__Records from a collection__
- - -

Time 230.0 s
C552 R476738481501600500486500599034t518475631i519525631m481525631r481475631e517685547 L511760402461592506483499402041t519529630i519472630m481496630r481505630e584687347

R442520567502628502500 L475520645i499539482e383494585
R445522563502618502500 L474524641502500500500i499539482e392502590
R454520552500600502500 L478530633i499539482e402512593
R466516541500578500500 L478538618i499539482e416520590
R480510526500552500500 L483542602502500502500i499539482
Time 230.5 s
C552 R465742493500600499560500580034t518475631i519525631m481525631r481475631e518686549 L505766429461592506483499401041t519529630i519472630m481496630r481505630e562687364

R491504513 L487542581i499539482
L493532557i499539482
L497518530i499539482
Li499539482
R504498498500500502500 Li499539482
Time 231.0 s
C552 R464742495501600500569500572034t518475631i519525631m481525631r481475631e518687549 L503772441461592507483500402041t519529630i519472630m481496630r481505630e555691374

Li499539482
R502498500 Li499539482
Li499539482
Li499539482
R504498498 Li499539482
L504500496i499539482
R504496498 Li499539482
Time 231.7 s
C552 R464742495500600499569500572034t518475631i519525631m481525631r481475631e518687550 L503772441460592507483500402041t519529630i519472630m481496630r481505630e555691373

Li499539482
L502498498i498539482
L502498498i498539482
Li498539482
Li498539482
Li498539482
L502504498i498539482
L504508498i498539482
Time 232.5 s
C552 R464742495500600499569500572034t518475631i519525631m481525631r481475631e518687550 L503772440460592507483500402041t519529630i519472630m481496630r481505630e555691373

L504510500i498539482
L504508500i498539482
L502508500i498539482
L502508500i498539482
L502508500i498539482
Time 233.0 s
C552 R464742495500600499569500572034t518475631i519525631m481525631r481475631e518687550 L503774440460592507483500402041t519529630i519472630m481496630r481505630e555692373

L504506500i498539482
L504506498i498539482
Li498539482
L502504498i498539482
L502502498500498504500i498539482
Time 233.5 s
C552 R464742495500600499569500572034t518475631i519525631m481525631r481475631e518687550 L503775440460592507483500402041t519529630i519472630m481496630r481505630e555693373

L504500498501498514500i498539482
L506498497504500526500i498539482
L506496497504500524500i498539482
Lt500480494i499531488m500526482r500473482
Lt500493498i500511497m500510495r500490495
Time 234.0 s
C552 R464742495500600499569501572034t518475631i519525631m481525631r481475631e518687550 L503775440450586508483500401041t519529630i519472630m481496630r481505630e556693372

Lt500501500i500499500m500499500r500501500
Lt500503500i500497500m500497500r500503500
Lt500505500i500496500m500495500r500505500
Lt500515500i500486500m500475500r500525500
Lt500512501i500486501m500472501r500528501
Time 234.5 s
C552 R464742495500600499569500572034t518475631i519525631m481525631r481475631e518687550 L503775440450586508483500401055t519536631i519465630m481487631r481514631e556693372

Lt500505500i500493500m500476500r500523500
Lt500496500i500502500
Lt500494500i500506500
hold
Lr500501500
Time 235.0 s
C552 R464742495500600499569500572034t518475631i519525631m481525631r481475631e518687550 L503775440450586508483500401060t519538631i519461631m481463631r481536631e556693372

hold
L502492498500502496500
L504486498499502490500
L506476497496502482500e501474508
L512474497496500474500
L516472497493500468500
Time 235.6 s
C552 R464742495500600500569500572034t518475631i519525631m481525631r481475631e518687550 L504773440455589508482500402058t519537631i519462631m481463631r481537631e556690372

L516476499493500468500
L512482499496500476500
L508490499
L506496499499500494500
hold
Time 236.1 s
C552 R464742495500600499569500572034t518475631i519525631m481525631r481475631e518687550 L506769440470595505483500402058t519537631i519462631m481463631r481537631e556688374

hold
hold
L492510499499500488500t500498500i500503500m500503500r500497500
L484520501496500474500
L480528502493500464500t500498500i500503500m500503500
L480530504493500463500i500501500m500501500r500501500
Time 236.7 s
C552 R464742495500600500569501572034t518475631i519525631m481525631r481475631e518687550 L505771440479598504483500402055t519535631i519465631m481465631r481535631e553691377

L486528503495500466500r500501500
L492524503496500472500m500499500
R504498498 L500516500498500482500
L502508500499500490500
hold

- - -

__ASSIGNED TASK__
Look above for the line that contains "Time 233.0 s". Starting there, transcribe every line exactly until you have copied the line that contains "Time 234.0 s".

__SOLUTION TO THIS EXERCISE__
Time 233.0 s
C552 R464742495500600499569500572034t518475631i519525631m481525631r481475631e518687550 L503774440460592507483500402041t519529630i519472630m481496630r481505630e555692373

L504506500i498539482
L504506498i498539482
Li498539482
L502504498i498539482
L502502498500498504500i498539482
Time 233.5 s
C552 R464742495500600499569500572034t518475631i519525631m481525631r481475631e518687550 L503775440460592507483500402041t519529630i519472630m481496630r481505630e555693373

L504500498501498514500i498539482
L506498497504500526500i498539482
L506496497504500524500i498539482
Lt500480494i499531488m500526482r500473482
Lt500493498i500511497m500510495r500490495
Time 234.0 s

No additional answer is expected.